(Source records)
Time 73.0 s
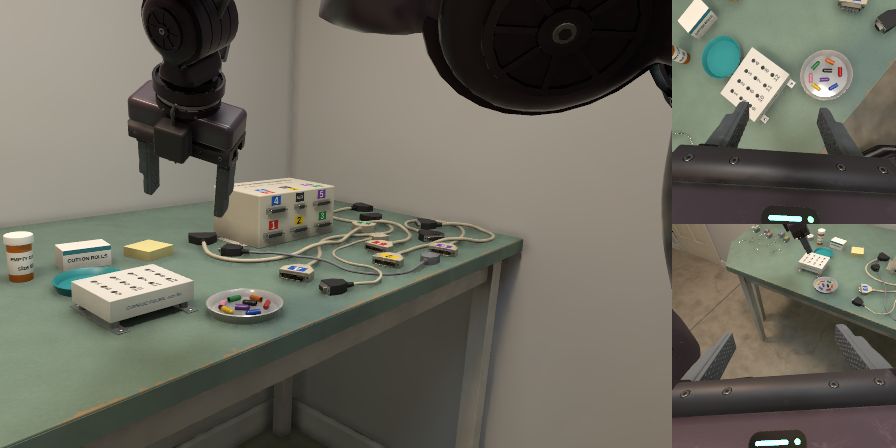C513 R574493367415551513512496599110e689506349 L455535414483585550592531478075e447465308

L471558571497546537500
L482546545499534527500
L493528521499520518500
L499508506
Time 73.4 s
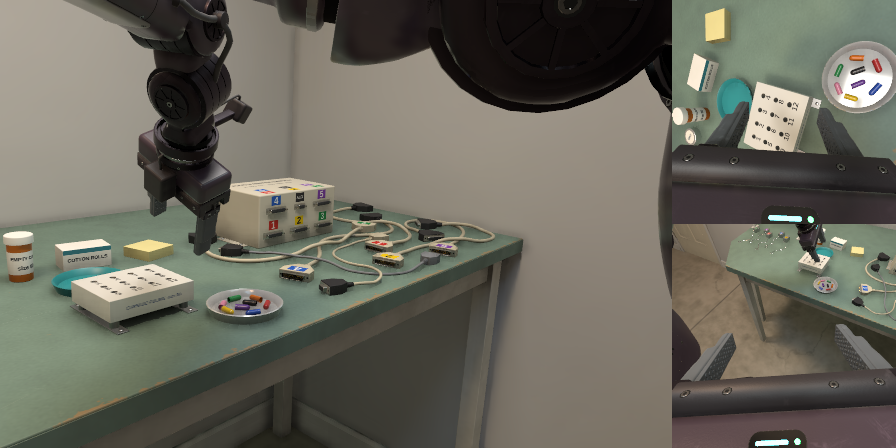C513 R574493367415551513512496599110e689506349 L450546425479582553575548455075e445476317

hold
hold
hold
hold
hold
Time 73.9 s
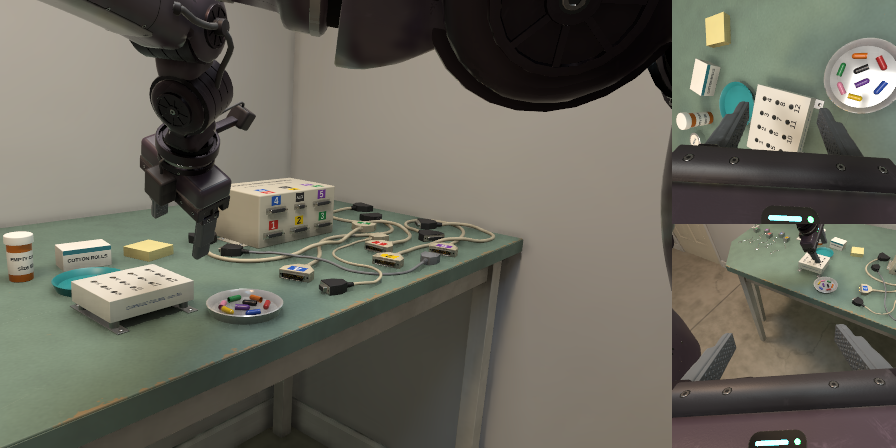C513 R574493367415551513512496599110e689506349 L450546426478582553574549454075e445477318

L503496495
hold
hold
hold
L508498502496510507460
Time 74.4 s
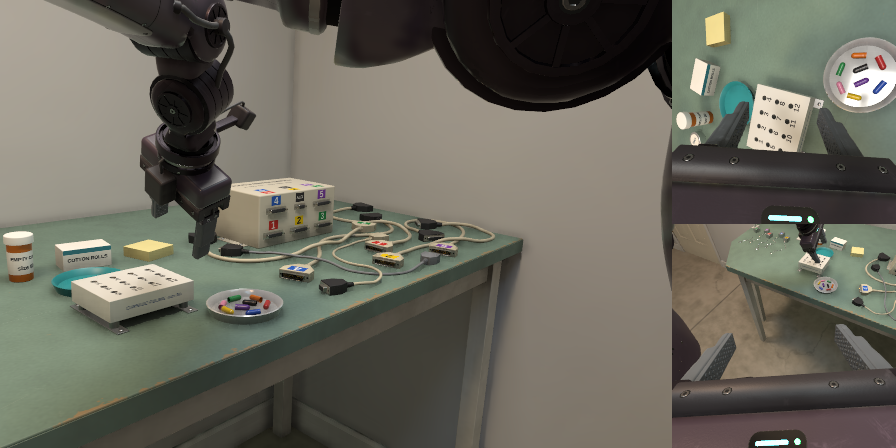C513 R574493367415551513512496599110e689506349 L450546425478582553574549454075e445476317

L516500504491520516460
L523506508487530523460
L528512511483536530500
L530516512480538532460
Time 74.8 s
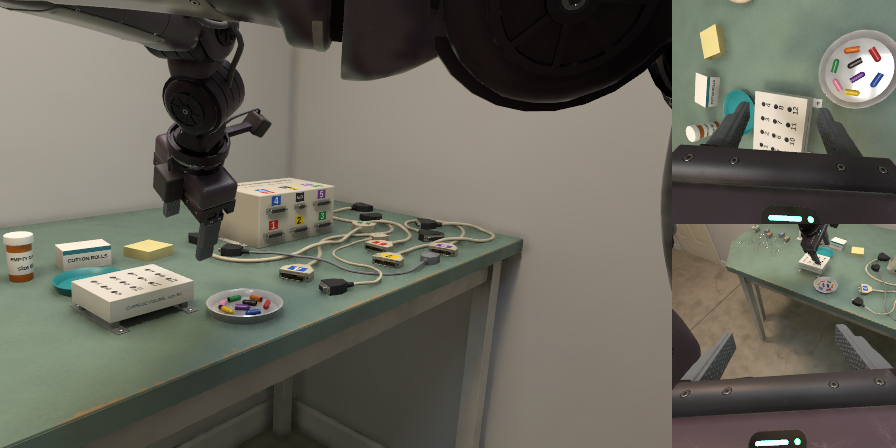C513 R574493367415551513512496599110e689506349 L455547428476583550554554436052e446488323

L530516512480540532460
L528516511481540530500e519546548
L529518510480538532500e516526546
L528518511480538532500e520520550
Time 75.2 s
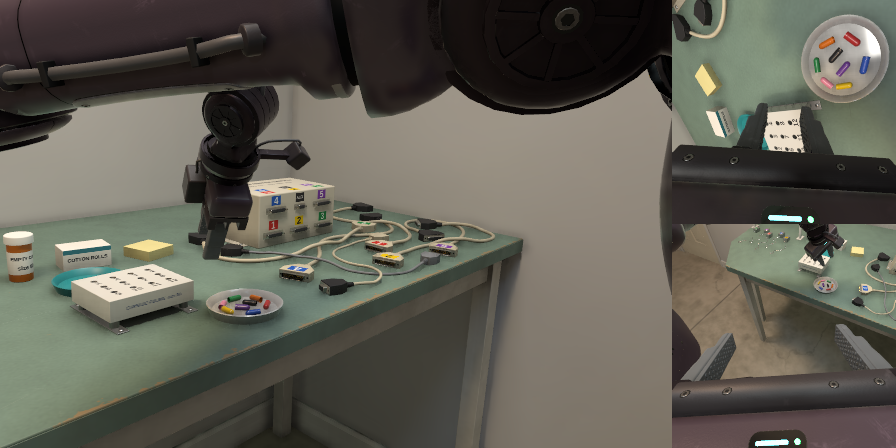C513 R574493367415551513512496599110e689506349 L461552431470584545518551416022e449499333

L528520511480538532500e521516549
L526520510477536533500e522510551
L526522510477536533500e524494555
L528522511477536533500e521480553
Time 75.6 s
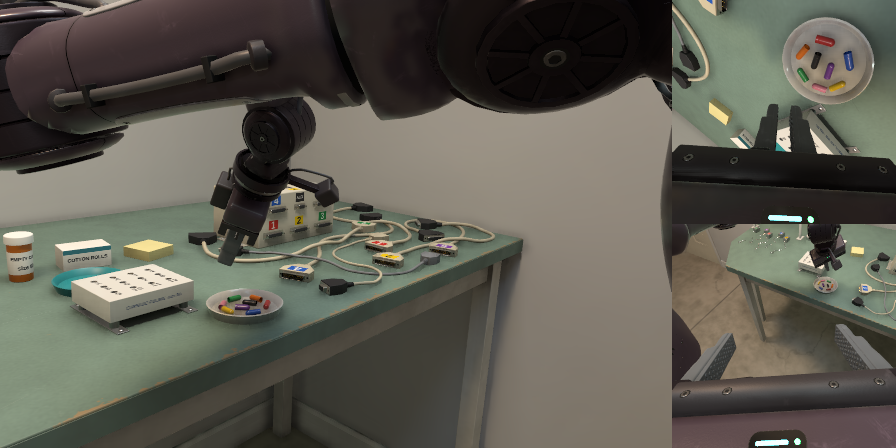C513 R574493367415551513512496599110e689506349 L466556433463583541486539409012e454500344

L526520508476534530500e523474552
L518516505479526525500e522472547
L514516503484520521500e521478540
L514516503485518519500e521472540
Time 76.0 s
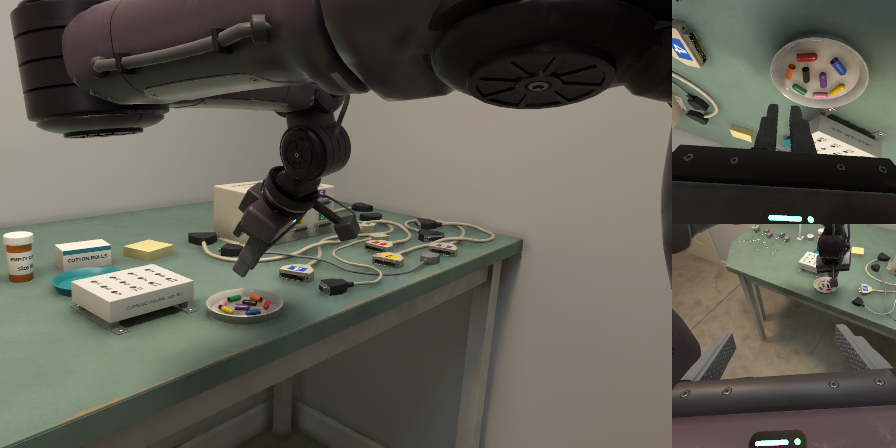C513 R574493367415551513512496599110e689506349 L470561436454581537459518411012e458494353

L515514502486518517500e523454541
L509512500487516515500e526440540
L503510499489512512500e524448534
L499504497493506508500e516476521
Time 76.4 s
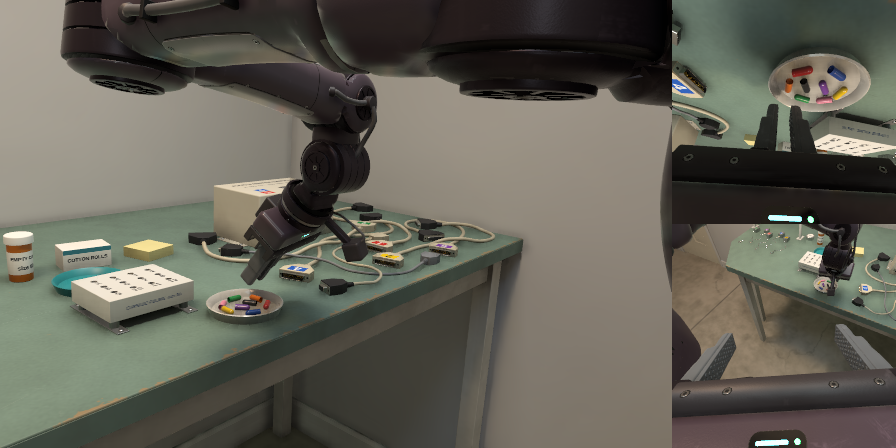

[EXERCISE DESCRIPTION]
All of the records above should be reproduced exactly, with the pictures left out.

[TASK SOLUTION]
Time 73.0 s
C513 R574493367415551513512496599110e689506349 L455535414483585550592531478075e447465308

L471558571497546537500
L482546545499534527500
L493528521499520518500
L499508506
Time 73.4 s
C513 R574493367415551513512496599110e689506349 L450546425479582553575548455075e445476317

hold
hold
hold
hold
hold
Time 73.9 s
C513 R574493367415551513512496599110e689506349 L450546426478582553574549454075e445477318

L503496495
hold
hold
hold
L508498502496510507460
Time 74.4 s
C513 R574493367415551513512496599110e689506349 L450546425478582553574549454075e445476317

L516500504491520516460
L523506508487530523460
L528512511483536530500
L530516512480538532460
Time 74.8 s
C513 R574493367415551513512496599110e689506349 L455547428476583550554554436052e446488323

L530516512480540532460
L528516511481540530500e519546548
L529518510480538532500e516526546
L528518511480538532500e520520550
Time 75.2 s
C513 R574493367415551513512496599110e689506349 L461552431470584545518551416022e449499333

L528520511480538532500e521516549
L526520510477536533500e522510551
L526522510477536533500e524494555
L528522511477536533500e521480553
Time 75.6 s
C513 R574493367415551513512496599110e689506349 L466556433463583541486539409012e454500344

L526520508476534530500e523474552
L518516505479526525500e522472547
L514516503484520521500e521478540
L514516503485518519500e521472540
Time 76.0 s
C513 R574493367415551513512496599110e689506349 L470561436454581537459518411012e458494353

L515514502486518517500e523454541
L509512500487516515500e526440540
L503510499489512512500e524448534
L499504497493506508500e516476521
Time 76.4 s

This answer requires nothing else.